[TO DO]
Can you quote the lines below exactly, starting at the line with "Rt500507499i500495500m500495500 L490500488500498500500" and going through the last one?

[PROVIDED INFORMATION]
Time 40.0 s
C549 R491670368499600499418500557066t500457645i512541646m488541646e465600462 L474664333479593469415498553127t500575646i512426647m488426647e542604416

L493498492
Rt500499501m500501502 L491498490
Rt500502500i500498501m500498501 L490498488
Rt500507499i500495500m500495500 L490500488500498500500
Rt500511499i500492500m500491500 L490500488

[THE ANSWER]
Rt500507499i500495500m500495500 L490500488500498500500
Rt500511499i500492500m500491500 L490500488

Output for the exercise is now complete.